The LD Lync Study - Natural History Study of Genetic Lipodystrophy Syndromes

Genetic lipodystrophy syndromes are extremely rare, orphan diseases with overall estimated
prevalence of less than 2,000 in the United States. These rare disorders characterized by
selective loss of adipose tissue and predisposition to insulin resistance and its metabolic
complications diabetes, dyslipidemia and hepatic steatosis. Due to these metabolic problems,
atherosclerotic vascular disease, recurrent episodes of acute pancreatitis, cirrhosis and
other morbidities complicate the lives of these patients.

In the last few years, several genes for CGL (AGPAT2, BSCL2, CAV1 and PTRF); FPL (LMNA,
PPARG, AKT2, CIDEC, LIPE, PLIN1, PCYT1A and ADRA2A); MAD (LMNA and ZMPSTE24); APS (LMNA);
autoinflammatory (PSMB8); NPS (FBN1, CAV1); SHORT syndrome (PIK3R1); and MDP syndrome (POLD1)
have been identified. However, there is paucity of information about the natural history of
these rare syndromes, especially genotype-specific causes of morbidity and mortality.

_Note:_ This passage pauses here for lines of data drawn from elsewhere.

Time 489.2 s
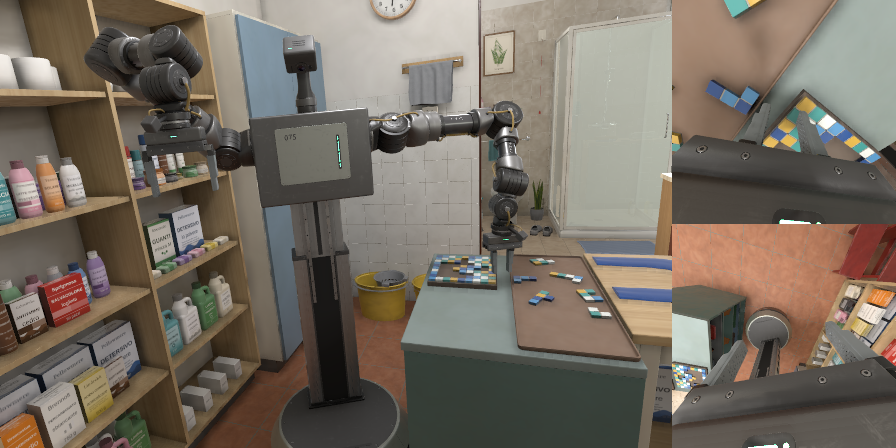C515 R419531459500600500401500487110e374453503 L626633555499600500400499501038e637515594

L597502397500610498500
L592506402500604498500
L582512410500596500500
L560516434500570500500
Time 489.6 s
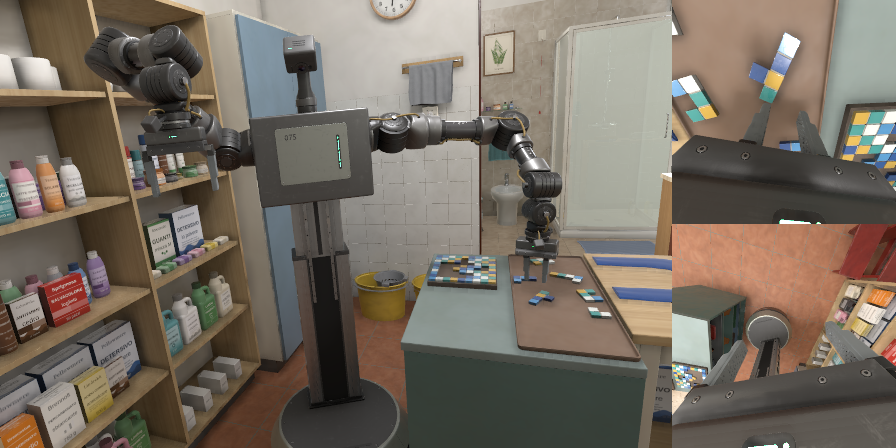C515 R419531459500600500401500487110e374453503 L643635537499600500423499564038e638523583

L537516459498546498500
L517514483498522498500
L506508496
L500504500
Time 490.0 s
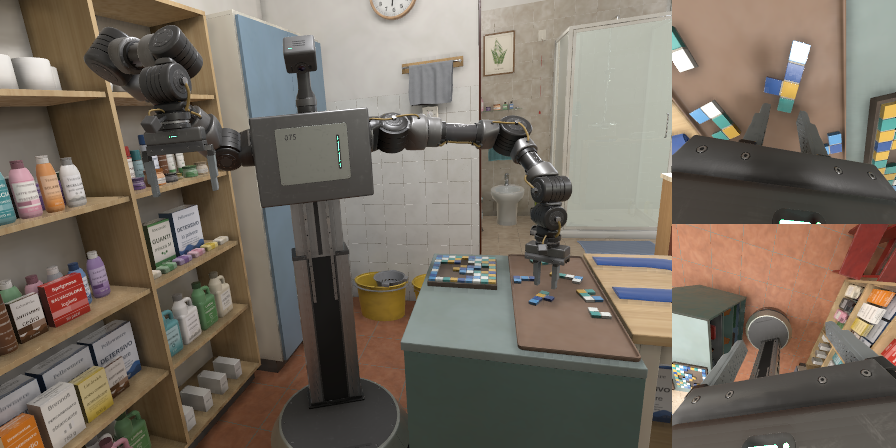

To overcome the problems outlined above, this multicenter, collaborative, prospective,
observational natural history cohort study will be conducted on approximately 500 patients
with genetic lipodystrophy syndromes. Patients will be assessed on a yearly basis for
approximately 4 years to collect robust clinical, metabolic, morbidity and mortality data.
Medical history and patient questionnaires will be completed on a yearly basis by patients
registered in the study. Clinical data such as vitals, laboratory results and anthropometric
measurements will also be collected from patients' medical records if available.